I would like to make a few points absolutely clear. It is wrong to claim that local authorities were incentivised in any way to meet a national adoption target. That is not true and I will explain why later. It has always been and remains the Government’s policy that children should live with their parents whenever possible and that when necessary, families should be given extra support to help keep them together. Naturally, the expectations placed on local authorities through legislation reflect that policy.
The hon. Member for East Worthing and Shoreham was a member of the Committee that scrutinised the Children and Adoption Bill a few years ago, so he knows that the national adoption target, which ended in March 2006, applied only to the number of adoptions of children who were already in care and waiting to be placed for adoption and to the speeding up of that process, which we all agreed had to be improved. Those targets reflected the Government’s desire to reverse the long-term decline in the number of children already in care achieving permanent adoption.
The purpose of those targets was to give hundreds more of our most vulnerable children the chance to benefit from a safe, stable and loving family life and fulfil their potential. That is exactly the right thing to do, so I make no apology for it whatever.
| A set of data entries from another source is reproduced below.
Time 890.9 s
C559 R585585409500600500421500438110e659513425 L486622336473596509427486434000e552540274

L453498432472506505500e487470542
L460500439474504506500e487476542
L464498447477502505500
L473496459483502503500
Local authorities were neither compelled to meet national adoption targets, nor financially rewarded against them. Having run its course and achieved its purpose, the national adoption target was not extended beyond March 2006 and the Government currently have no plans to reintroduce it.
Local authorities are relevant in this respect because some of them chose to develop local adoption targets as part of the local area agreements, formerly known as local public service agreements. As with the national target, those targets were focused on children already in the care system. In other words, some councils judged themselves weak at helping children find new families in a timely way and chose their own local targets that were linked, in general with other issues, to the rewarding of funding. The Government never imposed adoption targets on individual local authorities in any way whatever. Indeed, as I think the hon. Member for East Worthing and Shoreham acknowledged, the local government White Paper commitments mean that the Government will now only agree targets with local authorities against indicators drawn from the national indicator set, which contains no indicator for measuring the number of adoptions from care.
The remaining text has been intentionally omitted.